In the run-up to this week’s BBC Panorama revelations about officers at Charing Cross, London’s busiest police station, advance publicity had warned of an extinction-level event. Misbehaviour that, in the words of one ex-copper, “might lead to the end of the Met as we know it”. As a former Met anticorruption officer, I wondered just how bad it could be. I’ve listened to hours of material from hidden microphones in police cars and police stations. Having heard bent coppers at their worst, it takes a lot to shock me. This is probably why Panorama’s exposé struck me as relatively tame.
The story involves an undercover journalist, Rory Bibb, who spent seven months as a dedicated detention officer (DDO). Bibb was sent to expose allegations of serious misconduct by police officers at the station. However, his findings arguably didn’t amount to all that much.

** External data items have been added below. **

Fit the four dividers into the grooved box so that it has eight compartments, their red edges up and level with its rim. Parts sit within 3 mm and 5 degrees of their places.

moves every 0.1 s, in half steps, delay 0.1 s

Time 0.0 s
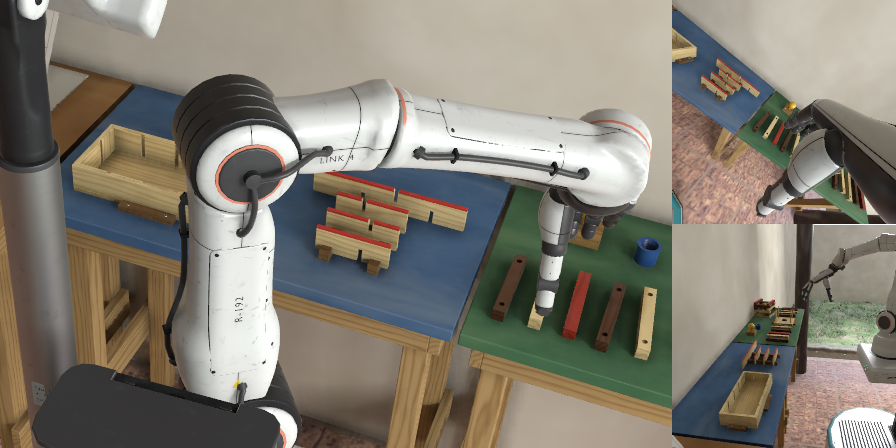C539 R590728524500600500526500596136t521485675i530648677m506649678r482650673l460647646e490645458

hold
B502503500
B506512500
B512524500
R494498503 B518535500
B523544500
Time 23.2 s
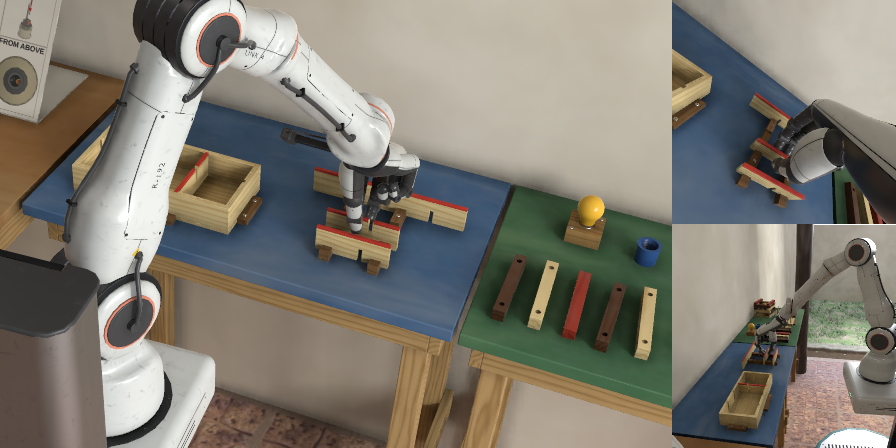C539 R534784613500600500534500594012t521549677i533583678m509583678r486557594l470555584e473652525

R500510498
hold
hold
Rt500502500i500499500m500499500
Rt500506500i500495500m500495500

Most of the “evidence” of misconduct was simply off-duty pub talk. In one case, Bibb, posing as an aspiring constable, is in conversation with a young, foolish officer eager to impress him. The officer describes immigrants as “scum”, and says that one offender deserves to be shot. Yes, he was bigoted to say these things; it was gutter language. And yes, the officer will be sacked. Nonetheless, a hard truth is this is the type of language you’ll hear in many workplaces or bars — especially outside of Zone 3 on the London Underground. I suspect finger-wagging diversity lectures have, ironically, hardened young men’s hearts. Other officers boasted about their use of force, albeit in the context of arrests where they’d been assaulted themselves.

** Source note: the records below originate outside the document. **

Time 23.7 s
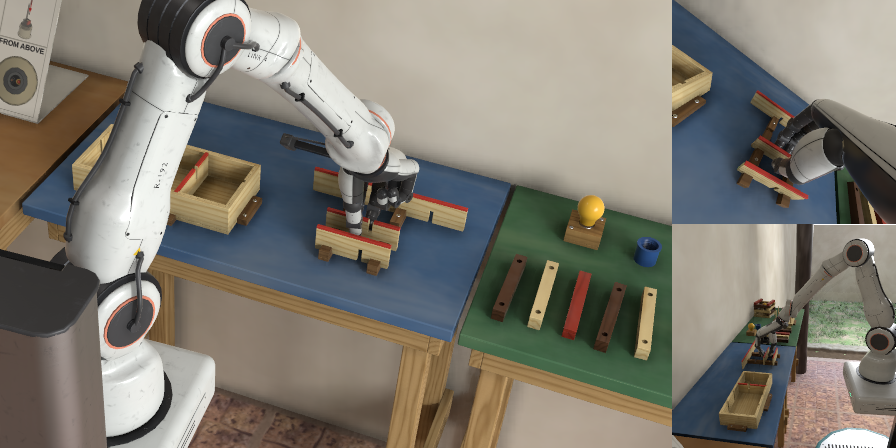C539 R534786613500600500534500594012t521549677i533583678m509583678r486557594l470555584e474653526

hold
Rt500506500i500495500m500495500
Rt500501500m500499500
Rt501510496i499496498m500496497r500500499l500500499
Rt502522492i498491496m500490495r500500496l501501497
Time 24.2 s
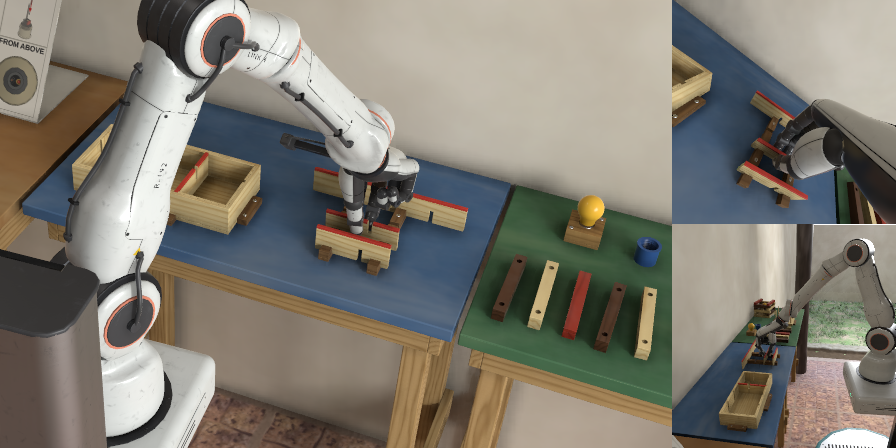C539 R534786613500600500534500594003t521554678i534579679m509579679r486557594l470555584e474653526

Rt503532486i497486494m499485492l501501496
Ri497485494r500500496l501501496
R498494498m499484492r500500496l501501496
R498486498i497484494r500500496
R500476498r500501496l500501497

DDOs work solely in custody suites, an especially risk-laden, stressful role. Governed by complex law and procedure, custody suites are audio and video-monitored 24/7. Staff are obliged to deal with violent, disturbed and vulnerable people. On the whole, they perform this role with sensitivity and professionalism — which, to his credit, Bibb acknowledges. That is why this exposé feels, on occasion, disproportionate.
When Met Commissioner Mark Rowley claimed this week on BBC radio that he was proud of the service’s progress since the excoriating Casey Review, I found myself in broad agreement. Believe it or not, things do seem to have improved. In fact, I would suggest the grandstanding over the Panorama revelations is an almost welcome distraction from the Met’s other, possibly terminal problems. The service suffers from a lack of resources, an indifferent Mayor, and conflicting priorities around property crime — not to mention the crushing burden of public order policing.
Panorama’s investigation overlooks many of these graver problems. Charing Cross, or “CX”, is part of the Westminster “Basic Command Unit”, known colloquially as “Westmonster” among London coppers. CX suffers high staff turnover, including among managers, as its officers patrol one of central London’s busiest and most transient areas. The area faces soaring levels of violent crime, homelessness, mental health crises, and drug dependency. On the front line of a failing criminal justice system in an increasingly lawless city, officers feel besieged and under-appreciated.
I recently noticed how officers coming and going from CX looked scruffy, tired and demoralised. To my mind, they fitted the profile of struggling officers whom I investigated during my anti-corruption days: frazzled, in over their heads, and poorly supervised. They were also very young. Cuts have eviscerated police training, while the paucity of police vetting during the Conservatives’ “uplift” programme was scandalous.
Perhaps the most immediate problem for the Commissioner is the behaviour displayed by sergeants, revealing one of the Commissioner’s longer-term problems: a lack of effective supervision. Sergeants, especially, are like the tendons joining the muscle and bone of policing together. Given that over half of the Met’s 30,000 officers have less than four years’ service, this issue is likely to become more acute. A low experience base means, as one experienced officer recently told me, that “the blind are leading the blind.” To offer a comparison, as a new constable in the early Nineties, the PC on my team with least experience (after me) had 12 years’ service. Now, the consequences of poor retention have become a chronic problem.
This is why I agree with Rowley. Depressingly, Panorama’s findings could have been significantly worse. The Met’s problems are structural; they will take a generation of investment and root-and-branch reform to fix. Until then, we will continue to pay police officers — especially in our cities — subsistence wages, expose them to the worst society offers and yet expect them to be angels. The Commissioner has no carrots to offer his officers. Only sticks.